Westminster

Defunct provincial electoral district
- Legislature: Legislative Assembly of British Columbia
- District created: 1890
- District abolished: 1894
- First contested: 1890
- Last contested: 1890

= Westminster (electoral district) =

Defunct provincial electoral district in British Columbia, Canada

Westminster was a provincial electoral district of British Columbia, Canada.
It appeared in the 1890 election only.
In 1894 it was succeeded by Westminster-Chilliwhack, Westminster-Delta, Westminster-Dewdney, and Westminster-Richmond, which were in the 1898 election succeeded by ridings named similarly, but without the "Westminster".

Note that this provincial riding should not be confused with the federal Westminster District riding which appeared only in the 1917 election, and which was succeeded by the Fraser Valley riding.

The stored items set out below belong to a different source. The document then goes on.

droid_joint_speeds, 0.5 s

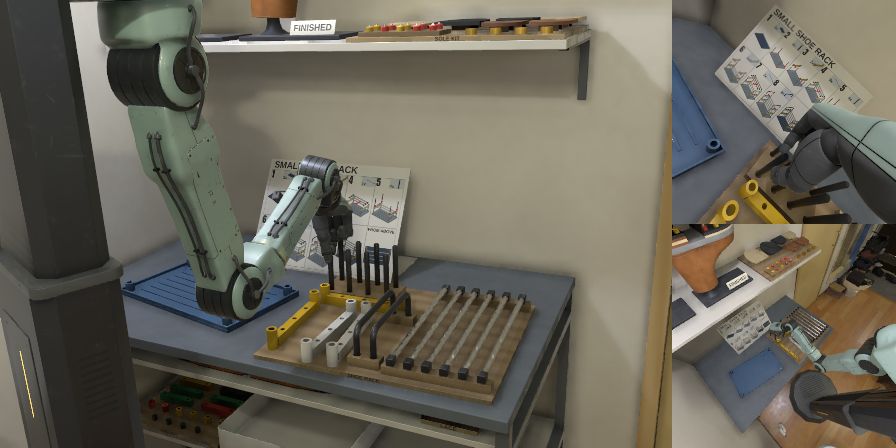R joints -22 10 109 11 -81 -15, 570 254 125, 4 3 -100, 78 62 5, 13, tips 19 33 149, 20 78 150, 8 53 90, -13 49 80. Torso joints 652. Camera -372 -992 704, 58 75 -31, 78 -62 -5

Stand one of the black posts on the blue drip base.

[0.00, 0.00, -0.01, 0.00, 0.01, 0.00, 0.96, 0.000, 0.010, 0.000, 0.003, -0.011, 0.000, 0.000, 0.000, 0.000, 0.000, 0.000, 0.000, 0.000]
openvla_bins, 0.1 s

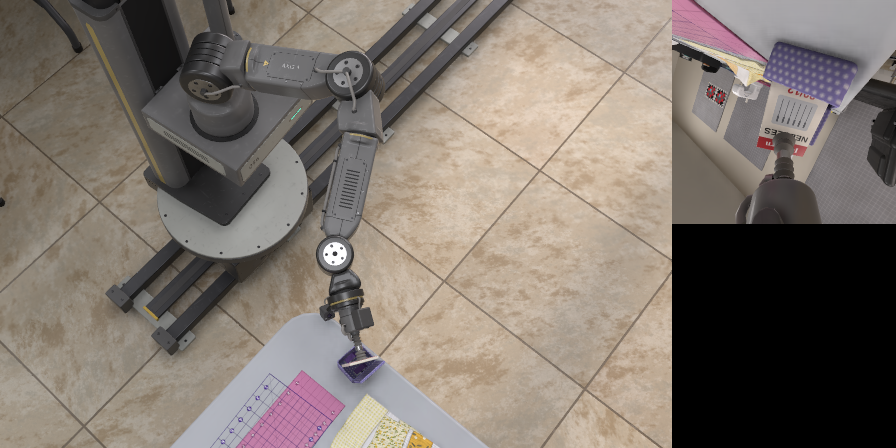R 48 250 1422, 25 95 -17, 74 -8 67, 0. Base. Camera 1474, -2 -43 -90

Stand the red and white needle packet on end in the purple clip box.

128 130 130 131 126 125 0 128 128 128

== Geography and history ==

In the early 1880s, the Lower Fraser Valley south and east of the city of New Westminster was largely unpopulated, with voters there voting in one of the two New Westminster ridings (New Westminster or New Westminster City). With the opening of the Canadian Pacific Railway settlement of the lush Fraser Valley lands was rapid, and a new more rural riding — Westminster — was created spanning the entire lower Fraser from Richmond to Chilliwack. Increasing growth led to the riding's further subdivision for the 1894 election into four sub-ridings, Westminster-Chilliwhack, Westminster-Delta, Westminster-Dewdney, and Westminster-Richmond. The successor ridings dropped the Westminster-prefix for the 1903 election.

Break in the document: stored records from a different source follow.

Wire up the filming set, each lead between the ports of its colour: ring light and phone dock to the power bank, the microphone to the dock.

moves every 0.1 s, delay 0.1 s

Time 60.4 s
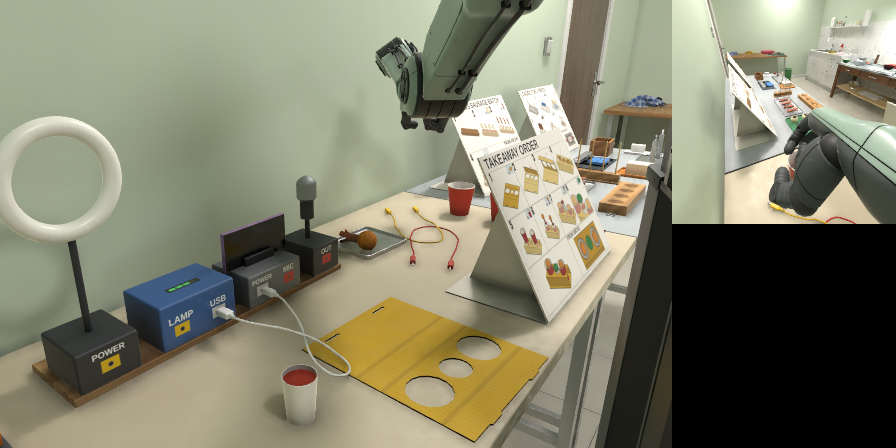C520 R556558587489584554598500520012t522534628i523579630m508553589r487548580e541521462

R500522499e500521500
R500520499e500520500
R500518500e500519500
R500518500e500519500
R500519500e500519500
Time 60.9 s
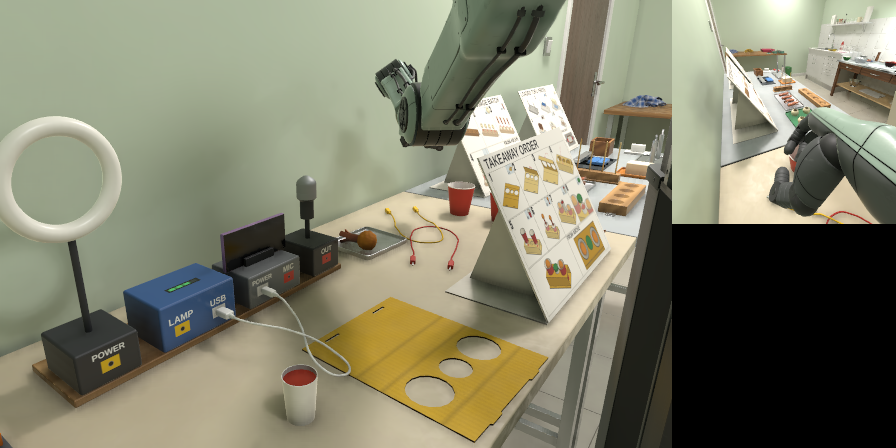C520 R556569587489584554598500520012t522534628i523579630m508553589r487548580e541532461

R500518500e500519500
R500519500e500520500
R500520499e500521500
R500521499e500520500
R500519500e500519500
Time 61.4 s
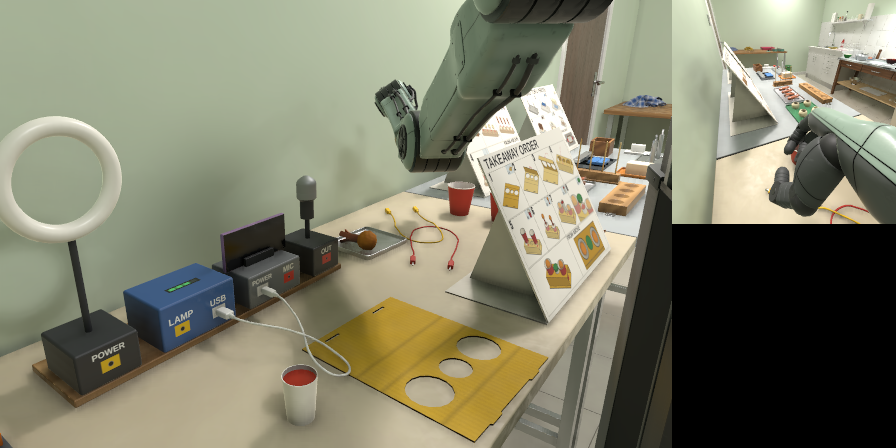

The name Westminster in the riding's name derives not so much from these areas being dependent on the city of New Westminster, but because it and all its successor ridings are all in the New Westminster Land District (beyond Chilliwack is the Yale Land District).

== Electoral history ==

v; t; e; 1890 British Columbia general election
| Party | Candidate | Votes | % | Elected |
|  | Government | John Robson | 506 | 17.66 | Green tick |
|  | Opposition | Thomas Edwin Kitchen | 503 | 17.55 | Green tick |
|  | Independent | James Punch | 484 | 16.89 | Green tick |
|  | Independent | Colin Buchanan Sword | 461 | 16.08 |
|  | Government | John A. Kirkland | 420 | 14.65 |
|  | Government | John Calvin Henderson | 349 | 12.18 |
|  | Independent | Arthur Herring | 81 | 2.83 |
|  | Opposition | Marshall Sinclair | 62 | 2.16 |
| Total valid votes |  |  | 2,866 | 100.00 |
Source: Elections BC
Note: Robson also won the seat of Cariboo in the 1890 general election, and resigned his Westminster seat prior to the first session of the new legislature.

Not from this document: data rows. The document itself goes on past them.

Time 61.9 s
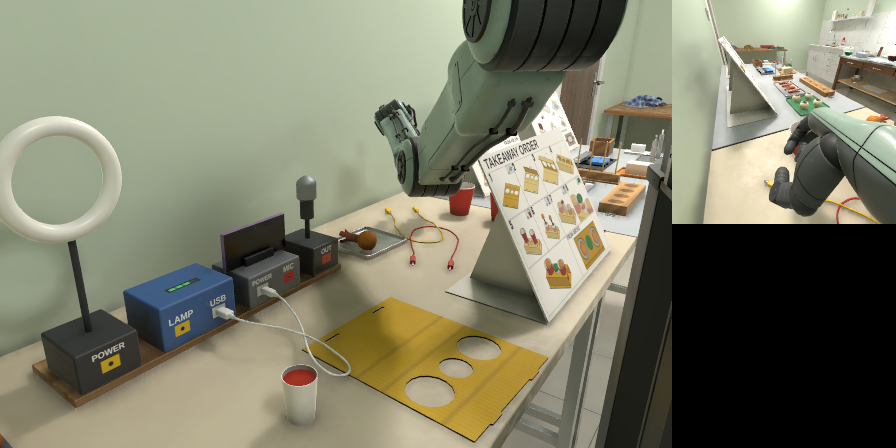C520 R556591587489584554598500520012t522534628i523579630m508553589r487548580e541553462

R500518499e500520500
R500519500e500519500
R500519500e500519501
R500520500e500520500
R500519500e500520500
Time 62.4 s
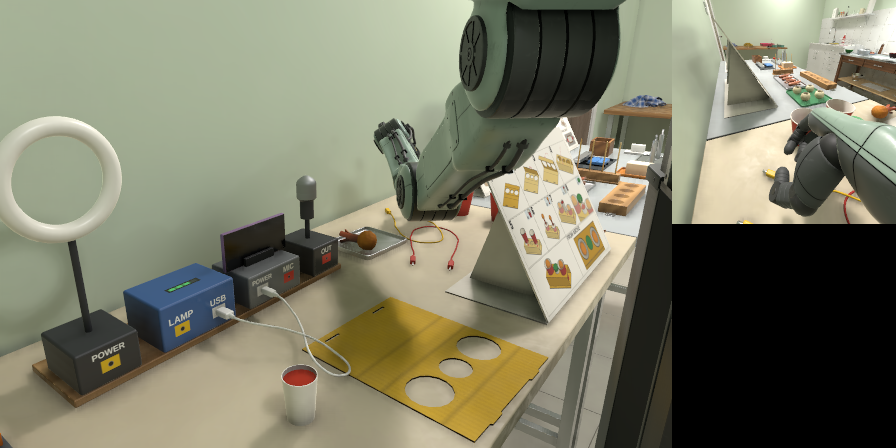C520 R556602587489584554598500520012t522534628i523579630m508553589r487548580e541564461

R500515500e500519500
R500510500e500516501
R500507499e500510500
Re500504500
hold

v; t; e; British Columbia provincial by-election, November 7, 1890 Resignation of John Robson
| Party | Candidate | Votes | % | Elected |
|  | Independent | Colin Buchanan Sword | 472 | 49.68 | Green tick |
|  | Independent | William Henry Ladner | 286 | 30.11 |
|  | Independent | Livingston Thompson | 134 | 14.11 |
|  | Independent | Samuel Greer | 58 | 6.11 |
| Total valid votes |  |  | 950 | 100.00 |
Source: Elections BC

== See also ==
- List of British Columbia provincial electoral districts
- Canadian provincial electoral districts
- [(New Westminster (electoral districts)]]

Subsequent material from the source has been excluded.